Tatjana Sushilnikowa im Gerichtssaal. November 2023.
Das Gericht verurteilte die Rentnerin Tatjana Sushilnikowa zu 4 Jahren Haft auf Bewährung. "Ich stehe vor Gericht, nur weil ich Gott anbete"
Gebiet KemerowoAm 15. November 2023 schloss das Bezirksgericht Kusnezkij seine Anhörung im Fall von Tatjana Sushilnikowa, 64, einer Zeugin Jehovas aus Nowokusnezk, ab. Richterin Valeriya Shipitsyna befand sie wegen friedlicher Religionsausübung des Extremismus für schuldig und verurteilte sie zu 4 Jahren zur Bewährung mit einer Bewährungszeit von 3 Jahren sowie zu 10 Monaten Freiheitsbeschränkung nach Verbüßung der Hauptstrafe.
Sushilnikova wurde im Juni 2021 wegen ihres Glaubens verfolgt. Die bewaffneten Sicherheitskräfte führten am frühen Morgen eine Razzia bei ihr und ihrem Mann Sergej durch. "Mein Mann wurde wie ein Krimineller auf den Boden gelegt, ich wurde gegen die Wand gedrückt", erinnert sich Tatjana. Ein Jahr später wurde ein Verfahren gegen sie eröffnet. Die Ermittlungsabteilung des Ermittlungskomitees der Russischen Föderation für das Gebiet Kemerowo - Kusbass beschuldigte die Frau, an den Aktivitäten einer extremistischen Organisation teilgenommen zu haben. Wie einer der FSB-Offiziere später bei der Vernehmung vor Gericht erklärte, wurde Tatjana zur Angeklagten in dem Strafverfahren, "weil sie Sergejs Ehefrau ist, aktiv an Sitzungen teilnahm, an Visiten teilnahm und Gespräche mit den Anwohnern führte".
Der Gläubige bekennt sich keines Verbrechens gegen den Staat und den Einzelnen schuldig: "Ich habe kein Gesetz des Staates verletzt, niemand hat in irgendeiner Weise unter meinen Taten gelitten." Laut Tatjana hat die Staatsanwaltschaft während des Prozesses keine Beweise für ihre Schuld vorgelegt. Weder die Zeugenaussagen noch die (religiösen, sprachlichen und phonographischen) Sachverständigengutachten deuteten auf extremistisches Handeln des Gläubigen hin. Bemerkenswert ist, dass die Vernehmungen selbst in eine Zeit datiert wurden, in der das Strafverfahren noch gar nicht eingeleitet worden war.
Wie Tatjana sagt, brachte die ungerechte Verfolgung viele tiefe Emotionen und Schwierigkeiten mit sich. Unterstützung erhält sie von ihrem Mann, der selbst eine 6-jährige Bewährungsstrafe wegen seines Glaubens verbüßt, und von Freunden: "Während der Verfolgung versuchen wir, uns gegenseitig noch mehr zu ermutigen, uns gegenseitig mit Rat und Tat zu unterstützen... Wenn wir vor Gericht gehen, sind wir natürlich aufgeregt. Und jetzt sehen wir unsere lieben Glaubensbrüder, ihr Lächeln, ihre Augen - die Aufregung verschwindet, und es ist, als würden hinter uns Flügel wachsen."

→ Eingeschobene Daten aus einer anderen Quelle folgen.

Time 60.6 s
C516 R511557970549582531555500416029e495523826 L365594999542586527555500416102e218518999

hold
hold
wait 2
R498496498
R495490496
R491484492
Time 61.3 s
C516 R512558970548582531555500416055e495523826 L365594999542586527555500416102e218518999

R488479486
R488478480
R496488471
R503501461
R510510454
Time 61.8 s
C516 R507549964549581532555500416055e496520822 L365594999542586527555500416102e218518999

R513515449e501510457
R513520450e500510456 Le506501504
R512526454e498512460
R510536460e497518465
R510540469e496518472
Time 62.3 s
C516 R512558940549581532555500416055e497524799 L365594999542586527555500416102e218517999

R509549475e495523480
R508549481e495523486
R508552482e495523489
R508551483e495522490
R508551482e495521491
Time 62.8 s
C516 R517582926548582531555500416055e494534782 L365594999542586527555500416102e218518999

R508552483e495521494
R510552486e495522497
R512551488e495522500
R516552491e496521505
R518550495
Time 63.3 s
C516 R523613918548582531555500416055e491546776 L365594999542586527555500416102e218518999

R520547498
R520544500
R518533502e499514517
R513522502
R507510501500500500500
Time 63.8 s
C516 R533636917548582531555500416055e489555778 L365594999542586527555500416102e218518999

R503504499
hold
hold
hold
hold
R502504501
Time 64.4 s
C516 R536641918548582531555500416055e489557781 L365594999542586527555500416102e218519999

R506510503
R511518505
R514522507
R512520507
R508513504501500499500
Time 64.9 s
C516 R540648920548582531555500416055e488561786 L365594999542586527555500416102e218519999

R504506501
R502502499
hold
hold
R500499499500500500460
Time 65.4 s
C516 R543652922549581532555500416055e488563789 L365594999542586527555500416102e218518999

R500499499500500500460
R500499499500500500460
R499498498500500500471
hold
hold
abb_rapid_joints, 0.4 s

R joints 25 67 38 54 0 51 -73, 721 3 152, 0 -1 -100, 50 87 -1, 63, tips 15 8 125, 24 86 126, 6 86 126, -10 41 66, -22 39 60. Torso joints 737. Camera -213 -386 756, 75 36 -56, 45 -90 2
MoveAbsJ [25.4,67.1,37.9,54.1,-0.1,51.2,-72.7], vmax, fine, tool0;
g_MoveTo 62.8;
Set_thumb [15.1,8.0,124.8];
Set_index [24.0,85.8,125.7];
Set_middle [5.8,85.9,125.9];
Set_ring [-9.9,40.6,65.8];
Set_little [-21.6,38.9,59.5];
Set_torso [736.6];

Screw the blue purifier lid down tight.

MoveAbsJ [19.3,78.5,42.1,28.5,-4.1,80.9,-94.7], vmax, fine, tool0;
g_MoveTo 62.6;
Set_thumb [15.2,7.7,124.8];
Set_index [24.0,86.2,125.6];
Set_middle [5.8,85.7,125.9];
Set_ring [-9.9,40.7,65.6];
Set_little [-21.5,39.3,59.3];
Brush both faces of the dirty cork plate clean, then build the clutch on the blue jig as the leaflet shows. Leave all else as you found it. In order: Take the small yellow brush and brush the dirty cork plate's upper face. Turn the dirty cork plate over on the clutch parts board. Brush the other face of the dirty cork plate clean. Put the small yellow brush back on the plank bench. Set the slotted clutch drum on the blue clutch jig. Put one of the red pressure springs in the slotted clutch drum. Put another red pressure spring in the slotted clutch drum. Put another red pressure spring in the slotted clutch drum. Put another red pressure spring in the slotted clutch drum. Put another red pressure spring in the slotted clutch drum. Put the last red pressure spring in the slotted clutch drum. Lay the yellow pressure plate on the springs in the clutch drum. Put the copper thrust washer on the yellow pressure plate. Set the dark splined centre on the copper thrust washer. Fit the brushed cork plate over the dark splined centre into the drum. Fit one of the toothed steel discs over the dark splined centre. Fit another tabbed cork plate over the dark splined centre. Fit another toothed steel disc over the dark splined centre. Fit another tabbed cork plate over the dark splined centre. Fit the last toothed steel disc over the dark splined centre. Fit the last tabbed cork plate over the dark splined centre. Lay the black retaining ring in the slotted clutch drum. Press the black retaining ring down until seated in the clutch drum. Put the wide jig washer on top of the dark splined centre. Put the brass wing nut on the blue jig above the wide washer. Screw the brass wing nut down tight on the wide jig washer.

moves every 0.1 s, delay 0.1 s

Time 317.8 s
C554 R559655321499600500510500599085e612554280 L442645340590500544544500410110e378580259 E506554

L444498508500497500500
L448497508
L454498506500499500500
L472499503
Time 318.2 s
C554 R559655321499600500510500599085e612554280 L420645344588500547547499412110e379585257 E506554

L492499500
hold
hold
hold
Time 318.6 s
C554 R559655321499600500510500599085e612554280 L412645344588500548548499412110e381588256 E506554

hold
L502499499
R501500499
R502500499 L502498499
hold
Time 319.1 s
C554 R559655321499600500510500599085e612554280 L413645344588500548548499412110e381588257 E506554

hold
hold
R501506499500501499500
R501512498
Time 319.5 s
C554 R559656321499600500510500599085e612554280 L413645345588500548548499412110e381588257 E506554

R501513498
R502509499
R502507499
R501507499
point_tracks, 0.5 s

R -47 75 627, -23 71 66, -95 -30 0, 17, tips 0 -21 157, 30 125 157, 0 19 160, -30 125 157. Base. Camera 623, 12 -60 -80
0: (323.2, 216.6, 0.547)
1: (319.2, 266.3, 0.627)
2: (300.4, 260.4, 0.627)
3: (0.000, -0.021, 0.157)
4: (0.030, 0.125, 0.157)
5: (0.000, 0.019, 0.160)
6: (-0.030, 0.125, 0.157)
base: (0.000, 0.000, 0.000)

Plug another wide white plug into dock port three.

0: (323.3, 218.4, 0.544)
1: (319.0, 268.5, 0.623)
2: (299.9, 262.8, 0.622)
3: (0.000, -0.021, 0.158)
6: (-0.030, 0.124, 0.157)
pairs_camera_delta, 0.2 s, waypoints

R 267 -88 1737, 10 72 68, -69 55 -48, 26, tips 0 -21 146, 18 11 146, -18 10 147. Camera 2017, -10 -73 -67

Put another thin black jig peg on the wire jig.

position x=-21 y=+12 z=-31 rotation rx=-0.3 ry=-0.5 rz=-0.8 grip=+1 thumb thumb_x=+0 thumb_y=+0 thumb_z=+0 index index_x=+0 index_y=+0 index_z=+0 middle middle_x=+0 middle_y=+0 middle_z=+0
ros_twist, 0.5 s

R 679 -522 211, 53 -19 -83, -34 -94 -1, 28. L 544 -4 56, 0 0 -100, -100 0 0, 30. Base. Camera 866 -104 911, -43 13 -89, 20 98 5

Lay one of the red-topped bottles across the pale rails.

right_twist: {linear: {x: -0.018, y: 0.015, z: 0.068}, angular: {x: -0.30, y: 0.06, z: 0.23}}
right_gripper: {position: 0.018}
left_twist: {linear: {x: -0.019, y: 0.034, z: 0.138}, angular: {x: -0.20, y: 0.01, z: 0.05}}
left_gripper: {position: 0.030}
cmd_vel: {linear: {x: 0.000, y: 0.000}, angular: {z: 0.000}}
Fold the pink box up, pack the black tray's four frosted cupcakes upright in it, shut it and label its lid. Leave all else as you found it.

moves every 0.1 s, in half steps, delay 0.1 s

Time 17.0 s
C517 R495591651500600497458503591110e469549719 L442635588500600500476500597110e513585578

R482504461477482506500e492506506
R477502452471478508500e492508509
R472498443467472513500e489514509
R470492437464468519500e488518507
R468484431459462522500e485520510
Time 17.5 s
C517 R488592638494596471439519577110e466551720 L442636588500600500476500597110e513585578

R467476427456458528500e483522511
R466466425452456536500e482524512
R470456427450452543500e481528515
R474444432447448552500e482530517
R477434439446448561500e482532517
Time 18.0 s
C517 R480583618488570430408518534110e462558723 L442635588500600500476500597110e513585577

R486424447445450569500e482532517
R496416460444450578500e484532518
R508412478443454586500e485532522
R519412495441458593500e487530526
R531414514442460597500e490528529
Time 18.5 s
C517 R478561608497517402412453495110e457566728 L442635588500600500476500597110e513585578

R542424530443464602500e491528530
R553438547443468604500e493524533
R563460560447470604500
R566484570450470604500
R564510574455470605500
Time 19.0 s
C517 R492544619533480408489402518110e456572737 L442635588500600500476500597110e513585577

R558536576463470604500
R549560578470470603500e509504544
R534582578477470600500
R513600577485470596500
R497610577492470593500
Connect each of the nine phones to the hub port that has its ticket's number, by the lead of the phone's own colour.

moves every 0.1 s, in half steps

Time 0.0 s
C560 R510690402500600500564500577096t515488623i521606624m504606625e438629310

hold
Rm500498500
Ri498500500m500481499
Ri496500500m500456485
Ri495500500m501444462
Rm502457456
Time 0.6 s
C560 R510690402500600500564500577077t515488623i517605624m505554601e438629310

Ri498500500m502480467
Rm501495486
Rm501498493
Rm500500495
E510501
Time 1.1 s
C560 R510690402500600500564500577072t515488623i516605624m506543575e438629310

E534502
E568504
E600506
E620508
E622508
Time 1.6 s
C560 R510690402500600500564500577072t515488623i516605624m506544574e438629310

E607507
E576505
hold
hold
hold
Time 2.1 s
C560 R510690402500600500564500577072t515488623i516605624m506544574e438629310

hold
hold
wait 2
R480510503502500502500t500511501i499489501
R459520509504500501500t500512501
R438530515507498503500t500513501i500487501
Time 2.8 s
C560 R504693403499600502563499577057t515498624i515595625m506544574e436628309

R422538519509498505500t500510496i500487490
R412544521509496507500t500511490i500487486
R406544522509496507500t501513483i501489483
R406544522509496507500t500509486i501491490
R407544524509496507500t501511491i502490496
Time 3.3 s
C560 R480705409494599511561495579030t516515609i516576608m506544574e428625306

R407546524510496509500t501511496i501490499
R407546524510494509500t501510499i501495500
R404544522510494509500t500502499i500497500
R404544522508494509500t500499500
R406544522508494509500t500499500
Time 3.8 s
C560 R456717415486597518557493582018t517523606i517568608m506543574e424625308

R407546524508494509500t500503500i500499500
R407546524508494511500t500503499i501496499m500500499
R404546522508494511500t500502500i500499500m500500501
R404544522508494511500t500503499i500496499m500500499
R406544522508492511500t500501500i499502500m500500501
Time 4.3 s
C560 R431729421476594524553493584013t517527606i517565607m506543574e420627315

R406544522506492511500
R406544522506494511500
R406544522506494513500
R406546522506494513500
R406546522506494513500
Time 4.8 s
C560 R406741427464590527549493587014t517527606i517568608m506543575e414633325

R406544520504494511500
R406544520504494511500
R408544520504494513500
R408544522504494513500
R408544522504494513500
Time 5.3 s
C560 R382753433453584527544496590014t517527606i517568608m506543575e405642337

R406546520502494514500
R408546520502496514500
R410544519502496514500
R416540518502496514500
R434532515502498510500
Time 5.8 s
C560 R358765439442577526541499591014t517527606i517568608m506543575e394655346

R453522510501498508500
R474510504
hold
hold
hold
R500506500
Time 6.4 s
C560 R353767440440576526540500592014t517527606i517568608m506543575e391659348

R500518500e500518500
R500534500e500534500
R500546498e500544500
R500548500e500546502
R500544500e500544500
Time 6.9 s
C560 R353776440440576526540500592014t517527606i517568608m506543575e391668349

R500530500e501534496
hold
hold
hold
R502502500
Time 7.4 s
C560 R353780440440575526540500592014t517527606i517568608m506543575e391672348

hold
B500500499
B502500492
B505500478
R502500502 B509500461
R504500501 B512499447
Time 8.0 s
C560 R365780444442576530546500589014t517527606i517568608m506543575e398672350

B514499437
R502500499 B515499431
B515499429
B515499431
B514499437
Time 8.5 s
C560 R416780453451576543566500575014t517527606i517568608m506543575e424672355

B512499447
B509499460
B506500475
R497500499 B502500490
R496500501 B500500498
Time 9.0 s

In der Region Kemerowo sind bereits 18 Zeugen Jehovas religiöser Unterdrückung ausgesetzt. Sechs Männer wurden wegen ihres Glaubens zu Haftstrafen zwischen 3 und 7 Jahren verurteilt. Die anderen sechs Einwohner von Kuzbass wurden zu einer Bewährungsstrafe verurteilt. Das Urteil des EGMR im Fall der Zeugen Jehovas in Russland stellte fest , dass "die russischen Behörden keine Beweise vorgelegt haben, die in Übereinstimmung mit der Rechtsprechung des Gerichtshofs einen Eingriff in die Rechte der Beschwerdeführer auf Religions-, Meinungs- oder Vereinigungsfreiheit rechtfertigen könnten" (§ 158).